The sale-leaseback incentive provides an alternative to a traditional arrangement whereby the DIA and its partners could pay for the development of a new build-to-suit facility or renovation of an existing building for a specific employer and charges a rental rate substantially below market rents. Under a sale-leaseback arrangement, the DIA would sell a build-to-suit facility to an investor-developer for an amount above construction cost. The DIA would receive a bonus cash payment from the investor who will own the building. In turn, the DIA would sign a long-term fixed lease (15-20 years) on the facility at a rate that would provide the investor-developer a market rate of return, which would then sub-lease to an employer for the same period at Downtown Jacksonville’s rental rate.

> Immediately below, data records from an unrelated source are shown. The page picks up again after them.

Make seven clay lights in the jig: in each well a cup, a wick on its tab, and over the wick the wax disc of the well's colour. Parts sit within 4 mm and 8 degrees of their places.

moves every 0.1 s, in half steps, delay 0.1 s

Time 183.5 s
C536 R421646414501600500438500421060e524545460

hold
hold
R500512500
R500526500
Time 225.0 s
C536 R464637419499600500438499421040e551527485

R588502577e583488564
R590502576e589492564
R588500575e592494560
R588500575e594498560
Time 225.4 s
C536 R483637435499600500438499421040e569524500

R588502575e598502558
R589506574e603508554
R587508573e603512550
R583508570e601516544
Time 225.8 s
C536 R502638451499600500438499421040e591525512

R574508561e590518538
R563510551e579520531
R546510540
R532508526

The sale-leaseback investor will pay the community more than the brick and mortar cost of the building as the investor is paying for the building on the basis of the long-term lease commitment of the DIA. The DIA then has one of three options:

  1. It takes the cash bonus from the investor-developer for itself;
  2. It passes the bonus on to the company as a cash grant or forgivable loan; or
  3. It reduces the rent to the company by the amount of the cash bonus.

By investing the cash bonus into an interest-bearing account, the DIA may further reduce rents by the amount of the interest generated. Because the DIA has master-leased the entire building, it may not be obligated to pay real estate taxes. This benefit can be passed on to the DIA’s tenant as an additional inventive.